Cure's compiler has matured to the point where a third party could plausibly write an alternative implementation. The package registry exists. Proof-carrying packages exist. Cross-language type export exists. The one missing piece was a normative description of the two constructs without which no Cure program does anything at all. With v0.33.0, that piece lands.

The specifications are deliberately conservative. Every clause describes behaviour the implementation has shipped for several releases. The non-goals sections name the things both documents deliberately do not commit to (truthy / falsy coercion, pattern-level effects, fall-through, implicit terminators). The reserved-syntax appendices fence off the obvious future extensions so they can land in minor revisions without breaking source. The soundness proof sketches discharge their obligations from the typing rules.

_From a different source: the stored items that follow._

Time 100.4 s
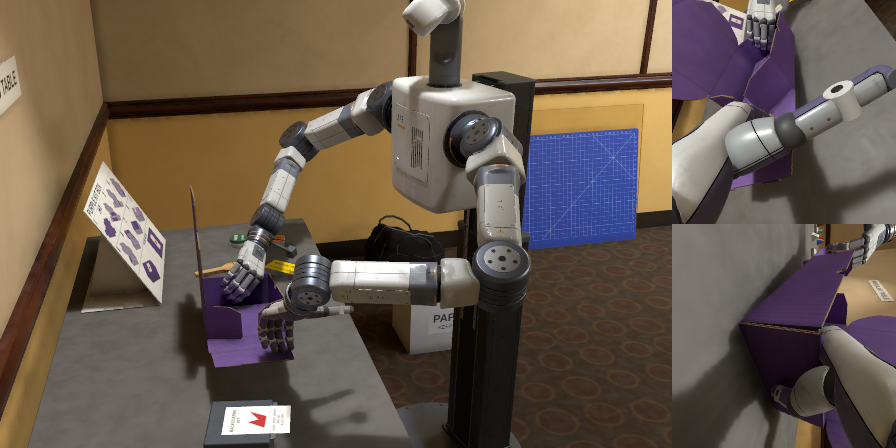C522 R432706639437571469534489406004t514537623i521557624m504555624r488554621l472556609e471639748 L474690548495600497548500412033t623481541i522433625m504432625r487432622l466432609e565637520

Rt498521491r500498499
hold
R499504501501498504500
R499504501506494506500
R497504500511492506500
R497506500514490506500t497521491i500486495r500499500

If you want a one-line summary, here it is, twice:

match walks the clauses and picks up the first one whose pattern matches the scrutinee.

pickup walks the clauses and picks up the first one whose guard is true.

Everything else in either document exists to make those intuitions mechanically precise.

What's next

The long-horizon items carry over. The Cure-native notebook (.cnb format, Livebook-style runner, inline FSM diagrams, live type hints) moves from v0.33.0's slot to v0.34.0; the groundwork is already in place via Cure.Doc.Mermaid, Cure.Doc.HtmlGenerator, and the Cure.REPL evaluation pipeline. Typed hot code upgrades (cure release --upgrade-from, SMT-verified @migration functions, E057 / E058) keep their cycle. Automatic PGO instrumentation, the TypeScript and Rust emitters for cure export-types, and broader IDE support (Helix, Zed, an upgraded VS Code extension) remain on the roadmap.

The repository lives at github.com/am-kantox/cure-lang. The new on-disk references are docs/MATCH.md and docs/PICKUP.md. The full CHANGELOG records every touch point.